Piet Mondrian was born Pieter Cornelis Mondriaan, Jr., on March 7, 1872, at Amersfoort, the Netherlands. Until 1908, when he started to take yearly trips to Domburg at Zeeland, Mondrian's work was pragmatic --integrating sequential on impacts of instructional landscape and still-life painting, Dutch Impressionism, and Symbolism. In 1909 a significant exhibition of his job (with this of Jan Sluijters and Cornelis Spoor) was held in the Stedelijk Museum, Amsterdam, and that same year he joined the Theosophic Society. In 1909 and 1910 he experimented with Pointillism and by 1911 had started to function in a Cubist manner. After viewing first Cubist works by Georges Braque and Pablo Picasso in the first Moderne Kunstkring exhibition in 1911 at Amsterdam,Mondrian chose to proceed to Paris. There, from 1912 to 1914, he started to develop a different abstract fashion.
Piet Mondrian Art
Mondrian saw the Netherlands when World War I broke out and averted his return to Paris. Throughout the war years in Hollande reduced his colours and geometric shapes and devised his nonobjective Neoplastic design. Back in 1917, Mondrian became one of the founders of De Stijl. The group, formed by Theo van Doesburg, Bart van der Leck, and Georges Vantongerloo, continued on its principles and rules of abstraction and simplification outside painting and sculpture to industrial and graphic design.
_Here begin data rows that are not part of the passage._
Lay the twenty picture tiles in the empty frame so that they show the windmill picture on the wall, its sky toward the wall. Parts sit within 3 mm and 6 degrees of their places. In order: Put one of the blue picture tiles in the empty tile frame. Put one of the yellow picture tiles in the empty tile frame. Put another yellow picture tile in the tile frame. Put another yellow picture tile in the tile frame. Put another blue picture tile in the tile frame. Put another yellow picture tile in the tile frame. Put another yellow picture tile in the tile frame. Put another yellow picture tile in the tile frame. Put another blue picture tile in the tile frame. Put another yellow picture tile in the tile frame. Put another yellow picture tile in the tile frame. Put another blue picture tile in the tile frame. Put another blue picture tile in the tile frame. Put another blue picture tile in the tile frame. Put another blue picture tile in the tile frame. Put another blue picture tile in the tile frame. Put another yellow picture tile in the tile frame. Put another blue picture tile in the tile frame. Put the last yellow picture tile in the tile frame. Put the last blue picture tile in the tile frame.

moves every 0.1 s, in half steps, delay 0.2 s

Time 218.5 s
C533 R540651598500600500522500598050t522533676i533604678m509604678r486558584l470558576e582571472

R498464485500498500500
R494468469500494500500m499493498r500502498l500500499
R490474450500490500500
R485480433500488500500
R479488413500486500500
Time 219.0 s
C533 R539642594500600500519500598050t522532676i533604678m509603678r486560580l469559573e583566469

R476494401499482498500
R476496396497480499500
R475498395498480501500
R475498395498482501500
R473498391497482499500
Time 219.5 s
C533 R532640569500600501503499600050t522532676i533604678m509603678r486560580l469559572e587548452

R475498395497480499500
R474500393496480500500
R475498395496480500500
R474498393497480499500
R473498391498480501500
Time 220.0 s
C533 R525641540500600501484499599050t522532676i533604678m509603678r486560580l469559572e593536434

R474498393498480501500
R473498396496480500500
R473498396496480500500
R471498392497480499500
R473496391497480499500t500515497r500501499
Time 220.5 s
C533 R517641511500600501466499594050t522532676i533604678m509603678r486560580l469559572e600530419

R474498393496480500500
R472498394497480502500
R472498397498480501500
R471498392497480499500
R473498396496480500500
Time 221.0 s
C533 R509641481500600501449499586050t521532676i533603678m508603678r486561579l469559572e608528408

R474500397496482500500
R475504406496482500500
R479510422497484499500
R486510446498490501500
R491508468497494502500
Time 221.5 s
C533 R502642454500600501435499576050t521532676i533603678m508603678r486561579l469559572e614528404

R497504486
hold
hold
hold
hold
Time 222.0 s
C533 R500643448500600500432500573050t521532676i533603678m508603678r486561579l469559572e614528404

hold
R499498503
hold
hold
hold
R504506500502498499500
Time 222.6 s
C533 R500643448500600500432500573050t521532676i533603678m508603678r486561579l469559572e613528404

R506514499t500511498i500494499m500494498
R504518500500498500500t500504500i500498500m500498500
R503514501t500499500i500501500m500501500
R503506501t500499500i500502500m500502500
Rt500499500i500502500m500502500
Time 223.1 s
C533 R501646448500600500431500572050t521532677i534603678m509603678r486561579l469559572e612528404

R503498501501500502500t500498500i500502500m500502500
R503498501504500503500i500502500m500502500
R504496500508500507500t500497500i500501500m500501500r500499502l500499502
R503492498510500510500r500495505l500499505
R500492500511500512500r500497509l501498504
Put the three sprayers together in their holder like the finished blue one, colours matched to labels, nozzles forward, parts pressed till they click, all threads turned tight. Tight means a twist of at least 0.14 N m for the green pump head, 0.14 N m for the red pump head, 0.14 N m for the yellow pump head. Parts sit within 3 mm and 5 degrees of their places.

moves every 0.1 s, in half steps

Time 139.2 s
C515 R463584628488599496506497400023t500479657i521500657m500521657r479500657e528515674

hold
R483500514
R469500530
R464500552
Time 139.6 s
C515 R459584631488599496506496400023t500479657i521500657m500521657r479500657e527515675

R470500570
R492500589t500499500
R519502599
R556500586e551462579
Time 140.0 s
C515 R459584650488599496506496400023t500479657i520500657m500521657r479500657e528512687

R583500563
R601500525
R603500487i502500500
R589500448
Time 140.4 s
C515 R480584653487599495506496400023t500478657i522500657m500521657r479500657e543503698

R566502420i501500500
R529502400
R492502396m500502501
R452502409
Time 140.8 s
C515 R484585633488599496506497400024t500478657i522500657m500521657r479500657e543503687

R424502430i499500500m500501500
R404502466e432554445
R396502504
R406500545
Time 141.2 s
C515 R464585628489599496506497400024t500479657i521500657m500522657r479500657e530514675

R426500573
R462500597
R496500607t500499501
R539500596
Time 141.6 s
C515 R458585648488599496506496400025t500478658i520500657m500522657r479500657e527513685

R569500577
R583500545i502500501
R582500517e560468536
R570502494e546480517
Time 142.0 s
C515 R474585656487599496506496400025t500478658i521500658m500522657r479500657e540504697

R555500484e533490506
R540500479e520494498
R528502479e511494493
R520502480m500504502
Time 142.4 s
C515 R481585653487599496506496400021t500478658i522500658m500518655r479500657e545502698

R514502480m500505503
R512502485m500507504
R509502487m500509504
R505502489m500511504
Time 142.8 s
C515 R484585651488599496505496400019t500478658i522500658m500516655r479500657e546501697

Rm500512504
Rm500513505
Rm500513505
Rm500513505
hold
Mondrian's essays on abstract art were printed in the periodical De Stijl. Back in July 1919, he returned to Paris; there that he exhibited De Stijl in 1923, but withdrew from the team after van Doesburg reintroduced diagonal elements into his job around 1925. Back in 1930, Mondrian revealed with Cercle et Carré (Circle and Square) and in 1931 united Abstraction-Création.